Karena merasa tak terhalangi, maka pergerakan massa mulai mencari rumah-rumah etnis Bali. Maka begitulah, satu per satu rumah-rumah yang telah ditetapkan sasarannya dirusak, dijarah isinya, lalu dibakar. Tidak semua rumah yang dijarah lalu dihanguskan. Ada beberapa rumah setelah isinya dijarah, ditinggalkan begitu saja.

Sehari kemudian, jumlah rumah yang dirusak didata pemda setempat. Hasilnya? Sekitar 20 rumah penduduk mengalami kerusakan berat di mana seisi rumahnya dijarah dan dibakar. Sementara sekitar 50 rumah lainnya dirusak dan dijarah namun tidak dibakar.

Sebuah hotel dan restoran yang cukup besar, yang terletak di sebelah kantor bupati dan tak jauh dari Polres Sumbawa, “dibiarkan” dibumihanguskan.

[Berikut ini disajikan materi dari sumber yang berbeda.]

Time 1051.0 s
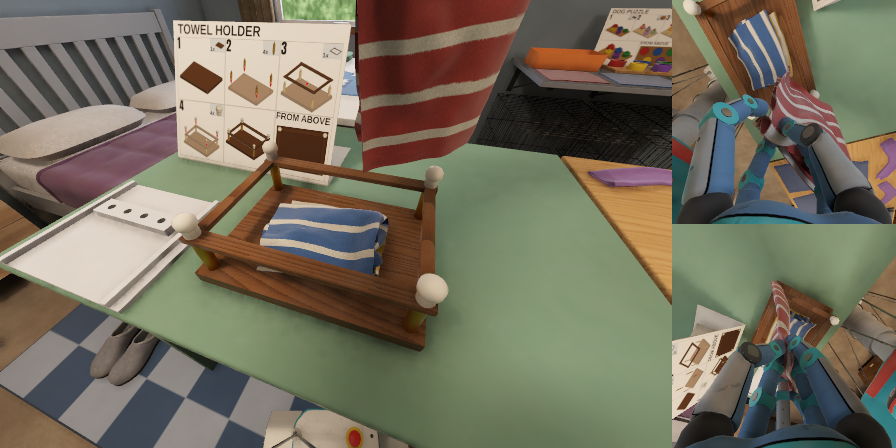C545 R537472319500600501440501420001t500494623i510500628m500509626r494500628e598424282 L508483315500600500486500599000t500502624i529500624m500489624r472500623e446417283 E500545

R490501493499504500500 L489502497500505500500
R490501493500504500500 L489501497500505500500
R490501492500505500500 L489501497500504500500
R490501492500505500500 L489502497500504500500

Isinya tentu saja dijarah terlebih dahulu. Hotel itu milik orang Bali. Tidak ketinggalan sebuah super market juga dirusak serta isinya dijarah. Kios-kios pedagang di Pasar Seketeng, yang dimiliki etnis Bali tidak ketinggalan juga menjadi sasaran amuk massa.

Total kerusakan rumah-rumah etnis Bali di seluruh Kabupaten Sumbawa mencapai 498 buah, sebagaimana disebutkan Bupati Jamaluddin Malik. Tidak dirinci berapa yang dijarah dan dibakar dan berapa yang dijarah dan dirusak tetapi tidak dibakar. Kejadian tersebut masih saja ada yang menilai tidak bernuansa SARA (suku, agama, ras, dan antargolongan). Bagaimana mereka bisa berkomentar demikian? Coba saksikan, kios-kios dagangan orang Bali. Walau keberadaannya di tengah-tengah pasar, namun mengapa massa memilih sasaran ke tengah jua? Mengapa tidak merusak yang paling pinggir, yang bukan miliknya orang Bali? Kejadian di Sumbawa itu sangat jelas bernuansa SARA karena sasarannya dipilih-pilih berdasarkan etnis.

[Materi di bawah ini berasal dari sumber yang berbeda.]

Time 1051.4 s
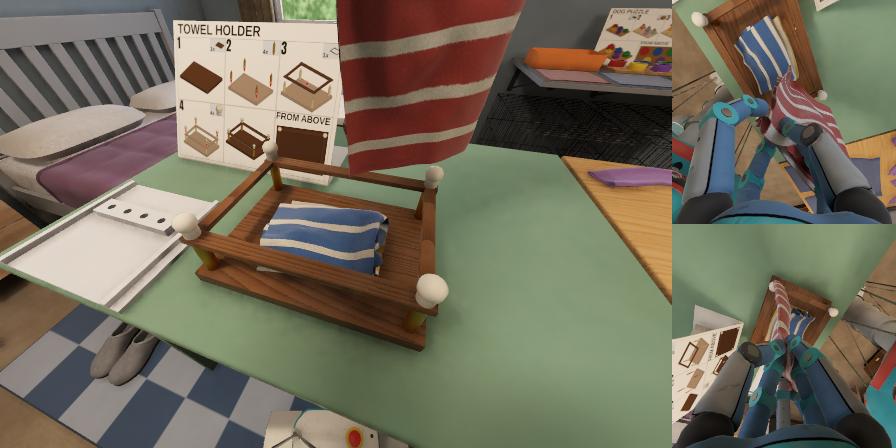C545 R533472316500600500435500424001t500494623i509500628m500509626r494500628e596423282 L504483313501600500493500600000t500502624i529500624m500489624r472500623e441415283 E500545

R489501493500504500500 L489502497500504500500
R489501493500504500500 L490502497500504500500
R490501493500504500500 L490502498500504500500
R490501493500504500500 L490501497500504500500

Menurut Ketua PHDI Sumbawa, Made Suaryadala, penyerangan sepihak itu diduga dilandasi oleh kecemburuan sosial. Dia menjelaskan, banyak di antara orang Bali di sana yang meraih kemajuan signifikan di bidang ekonomi dibanding penduduk lokal. Namun semua pencapaian itu dilandasi oleh kerja keras. Tidak dengan cara-cara yang tidak fair. Pengerusakan di siang hari itu sempat berhenti sebentar, namun kumpulan massa masih meraung-raung di jalanan. Lalu ketika matahari tenggelam di ufuk barat, dan hari berganti malam, massa melanjutkan pengerusakan, penjarahan, dan pembakaran itu sampai tengah malam.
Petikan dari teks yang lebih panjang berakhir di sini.